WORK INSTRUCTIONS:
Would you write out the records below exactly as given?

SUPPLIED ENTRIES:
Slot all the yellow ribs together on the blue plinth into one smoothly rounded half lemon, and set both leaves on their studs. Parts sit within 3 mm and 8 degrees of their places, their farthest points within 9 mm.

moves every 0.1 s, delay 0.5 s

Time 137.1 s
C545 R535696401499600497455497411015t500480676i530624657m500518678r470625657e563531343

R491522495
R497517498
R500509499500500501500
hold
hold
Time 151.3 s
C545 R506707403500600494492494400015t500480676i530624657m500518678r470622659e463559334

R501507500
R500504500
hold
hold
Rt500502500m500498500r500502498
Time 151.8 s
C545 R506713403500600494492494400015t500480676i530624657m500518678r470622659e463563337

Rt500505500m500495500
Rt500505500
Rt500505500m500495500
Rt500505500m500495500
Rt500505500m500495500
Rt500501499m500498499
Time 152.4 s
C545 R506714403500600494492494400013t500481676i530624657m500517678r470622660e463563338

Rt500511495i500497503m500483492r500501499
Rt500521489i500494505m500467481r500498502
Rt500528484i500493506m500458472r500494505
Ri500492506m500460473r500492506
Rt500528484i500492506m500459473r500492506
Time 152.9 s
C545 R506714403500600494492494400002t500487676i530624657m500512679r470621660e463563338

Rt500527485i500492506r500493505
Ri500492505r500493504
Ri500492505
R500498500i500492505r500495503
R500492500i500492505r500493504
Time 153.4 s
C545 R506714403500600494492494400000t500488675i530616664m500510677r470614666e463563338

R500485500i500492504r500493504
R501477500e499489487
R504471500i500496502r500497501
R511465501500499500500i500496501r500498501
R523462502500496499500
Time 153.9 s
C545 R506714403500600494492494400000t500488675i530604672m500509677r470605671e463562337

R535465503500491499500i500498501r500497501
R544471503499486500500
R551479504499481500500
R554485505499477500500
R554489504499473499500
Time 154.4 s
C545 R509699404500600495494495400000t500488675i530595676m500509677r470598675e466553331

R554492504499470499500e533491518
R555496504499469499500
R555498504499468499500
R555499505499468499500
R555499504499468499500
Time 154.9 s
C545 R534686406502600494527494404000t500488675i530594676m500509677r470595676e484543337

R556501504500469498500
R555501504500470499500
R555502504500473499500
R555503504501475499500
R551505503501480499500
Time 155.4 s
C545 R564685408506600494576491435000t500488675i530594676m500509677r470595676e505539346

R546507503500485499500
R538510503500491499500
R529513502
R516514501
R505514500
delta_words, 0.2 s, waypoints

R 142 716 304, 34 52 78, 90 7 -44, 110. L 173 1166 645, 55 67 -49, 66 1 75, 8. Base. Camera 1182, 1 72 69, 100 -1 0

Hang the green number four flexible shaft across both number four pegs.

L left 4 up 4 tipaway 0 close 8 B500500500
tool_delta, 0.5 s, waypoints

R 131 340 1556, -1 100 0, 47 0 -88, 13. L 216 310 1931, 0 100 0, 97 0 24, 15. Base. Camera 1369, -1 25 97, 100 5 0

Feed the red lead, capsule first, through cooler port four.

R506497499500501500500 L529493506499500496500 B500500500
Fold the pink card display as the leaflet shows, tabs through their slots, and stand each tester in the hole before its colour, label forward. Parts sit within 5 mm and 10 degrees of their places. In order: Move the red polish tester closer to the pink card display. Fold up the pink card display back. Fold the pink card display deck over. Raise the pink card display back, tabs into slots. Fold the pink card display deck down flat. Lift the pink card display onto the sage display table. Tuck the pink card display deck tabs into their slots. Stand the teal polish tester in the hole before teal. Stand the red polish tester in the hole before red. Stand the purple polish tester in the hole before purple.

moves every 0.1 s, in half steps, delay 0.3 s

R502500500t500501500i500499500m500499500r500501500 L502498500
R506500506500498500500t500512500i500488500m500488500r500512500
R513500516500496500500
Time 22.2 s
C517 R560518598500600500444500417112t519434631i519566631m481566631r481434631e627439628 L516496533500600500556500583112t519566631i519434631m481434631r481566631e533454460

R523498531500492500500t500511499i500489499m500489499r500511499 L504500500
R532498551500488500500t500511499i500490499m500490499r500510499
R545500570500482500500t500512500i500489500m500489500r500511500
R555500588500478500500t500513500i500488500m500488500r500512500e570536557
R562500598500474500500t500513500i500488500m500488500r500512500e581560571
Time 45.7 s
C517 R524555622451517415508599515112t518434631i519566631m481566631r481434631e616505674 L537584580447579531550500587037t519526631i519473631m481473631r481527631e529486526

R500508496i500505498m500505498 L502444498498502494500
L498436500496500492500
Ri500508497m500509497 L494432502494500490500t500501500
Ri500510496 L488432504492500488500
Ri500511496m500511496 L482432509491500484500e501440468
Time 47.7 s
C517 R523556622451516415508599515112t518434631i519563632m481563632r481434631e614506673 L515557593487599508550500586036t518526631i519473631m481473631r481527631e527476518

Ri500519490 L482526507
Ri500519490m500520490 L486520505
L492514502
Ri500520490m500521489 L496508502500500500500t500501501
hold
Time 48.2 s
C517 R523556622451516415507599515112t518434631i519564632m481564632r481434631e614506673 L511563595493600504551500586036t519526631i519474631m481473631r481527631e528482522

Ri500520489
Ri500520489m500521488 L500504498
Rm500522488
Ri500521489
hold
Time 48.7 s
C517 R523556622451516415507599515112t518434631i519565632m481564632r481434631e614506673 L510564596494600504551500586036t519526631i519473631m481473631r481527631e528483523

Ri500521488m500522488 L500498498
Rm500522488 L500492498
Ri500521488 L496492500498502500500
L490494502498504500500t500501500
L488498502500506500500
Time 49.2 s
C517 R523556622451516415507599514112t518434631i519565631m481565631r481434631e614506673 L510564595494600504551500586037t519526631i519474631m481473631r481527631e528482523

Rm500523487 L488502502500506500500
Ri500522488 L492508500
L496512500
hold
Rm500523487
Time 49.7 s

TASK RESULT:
Slot all the yellow ribs together on the blue plinth into one smoothly rounded half lemon, and set both leaves on their studs. Parts sit within 3 mm and 8 degrees of their places, their farthest points within 9 mm.

moves every 0.1 s, delay 0.5 s

Time 137.1 s
C545 R535696401499600497455497411015t500480676i530624657m500518678r470625657e563531343

R491522495
R497517498
R500509499500500501500
hold
hold
Time 151.3 s
C545 R506707403500600494492494400015t500480676i530624657m500518678r470622659e463559334

R501507500
R500504500
hold
hold
Rt500502500m500498500r500502498
Time 151.8 s
C545 R506713403500600494492494400015t500480676i530624657m500518678r470622659e463563337

Rt500505500m500495500
Rt500505500
Rt500505500m500495500
Rt500505500m500495500
Rt500505500m500495500
Rt500501499m500498499
Time 152.4 s
C545 R506714403500600494492494400013t500481676i530624657m500517678r470622660e463563338

Rt500511495i500497503m500483492r500501499
Rt500521489i500494505m500467481r500498502
Rt500528484i500493506m500458472r500494505
Ri500492506m500460473r500492506
Rt500528484i500492506m500459473r500492506
Time 152.9 s
C545 R506714403500600494492494400002t500487676i530624657m500512679r470621660e463563338

Rt500527485i500492506r500493505
Ri500492505r500493504
Ri500492505
R500498500i500492505r500495503
R500492500i500492505r500493504
Time 153.4 s
C545 R506714403500600494492494400000t500488675i530616664m500510677r470614666e463563338

R500485500i500492504r500493504
R501477500e499489487
R504471500i500496502r500497501
R511465501500499500500i500496501r500498501
R523462502500496499500
Time 153.9 s
C545 R506714403500600494492494400000t500488675i530604672m500509677r470605671e463562337

R535465503500491499500i500498501r500497501
R544471503499486500500
R551479504499481500500
R554485505499477500500
R554489504499473499500
Time 154.4 s
C545 R509699404500600495494495400000t500488675i530595676m500509677r470598675e466553331

R554492504499470499500e533491518
R555496504499469499500
R555498504499468499500
R555499505499468499500
R555499504499468499500
Time 154.9 s
C545 R534686406502600494527494404000t500488675i530594676m500509677r470595676e484543337

R556501504500469498500
R555501504500470499500
R555502504500473499500
R555503504501475499500
R551505503501480499500
Time 155.4 s
C545 R564685408506600494576491435000t500488675i530594676m500509677r470595676e505539346

R546507503500485499500
R538510503500491499500
R529513502
R516514501
R505514500
delta_words, 0.2 s, waypoints

R 142 716 304, 34 52 78, 90 7 -44, 110. L 173 1166 645, 55 67 -49, 66 1 75, 8. Base. Camera 1182, 1 72 69, 100 -1 0

Hang the green number four flexible shaft across both number four pegs.

L left 4 up 4 tipaway 0 close 8 B500500500
tool_delta, 0.5 s, waypoints

R 131 340 1556, -1 100 0, 47 0 -88, 13. L 216 310 1931, 0 100 0, 97 0 24, 15. Base. Camera 1369, -1 25 97, 100 5 0

Feed the red lead, capsule first, through cooler port four.

R506497499500501500500 L529493506499500496500 B500500500
Fold the pink card display as the leaflet shows, tabs through their slots, and stand each tester in the hole before its colour, label forward. Parts sit within 5 mm and 10 degrees of their places. In order: Move the red polish tester closer to the pink card display. Fold up the pink card display back. Fold the pink card display deck over. Raise the pink card display back, tabs into slots. Fold the pink card display deck down flat. Lift the pink card display onto the sage display table. Tuck the pink card display deck tabs into their slots. Stand the teal polish tester in the hole before teal. Stand the red polish tester in the hole before red. Stand the purple polish tester in the hole before purple.

moves every 0.1 s, in half steps, delay 0.3 s

R502500500t500501500i500499500m500499500r500501500 L502498500
R506500506500498500500t500512500i500488500m500488500r500512500
R513500516500496500500
Time 22.2 s
C517 R560518598500600500444500417112t519434631i519566631m481566631r481434631e627439628 L516496533500600500556500583112t519566631i519434631m481434631r481566631e533454460

R523498531500492500500t500511499i500489499m500489499r500511499 L504500500
R532498551500488500500t500511499i500490499m500490499r500510499
R545500570500482500500t500512500i500489500m500489500r500511500
R555500588500478500500t500513500i500488500m500488500r500512500e570536557
R562500598500474500500t500513500i500488500m500488500r500512500e581560571
Time 45.7 s
C517 R524555622451517415508599515112t518434631i519566631m481566631r481434631e616505674 L537584580447579531550500587037t519526631i519473631m481473631r481527631e529486526

R500508496i500505498m500505498 L502444498498502494500
L498436500496500492500
Ri500508497m500509497 L494432502494500490500t500501500
Ri500510496 L488432504492500488500
Ri500511496m500511496 L482432509491500484500e501440468
Time 47.7 s
C517 R523556622451516415508599515112t518434631i519563632m481563632r481434631e614506673 L515557593487599508550500586036t518526631i519473631m481473631r481527631e527476518

Ri500519490 L482526507
Ri500519490m500520490 L486520505
L492514502
Ri500520490m500521489 L496508502500500500500t500501501
hold
Time 48.2 s
C517 R523556622451516415507599515112t518434631i519564632m481564632r481434631e614506673 L511563595493600504551500586036t519526631i519474631m481473631r481527631e528482522

Ri500520489
Ri500520489m500521488 L500504498
Rm500522488
Ri500521489
hold
Time 48.7 s
C517 R523556622451516415507599515112t518434631i519565632m481564632r481434631e614506673 L510564596494600504551500586036t519526631i519473631m481473631r481527631e528483523

Ri500521488m500522488 L500498498
Rm500522488 L500492498
Ri500521488 L496492500498502500500
L490494502498504500500t500501500
L488498502500506500500
Time 49.2 s
C517 R523556622451516415507599514112t518434631i519565631m481565631r481434631e614506673 L510564595494600504551500586037t519526631i519474631m481473631r481527631e528482523

Rm500523487 L488502502500506500500
Ri500522488 L492508500
L496512500
hold
Rm500523487
Time 49.7 s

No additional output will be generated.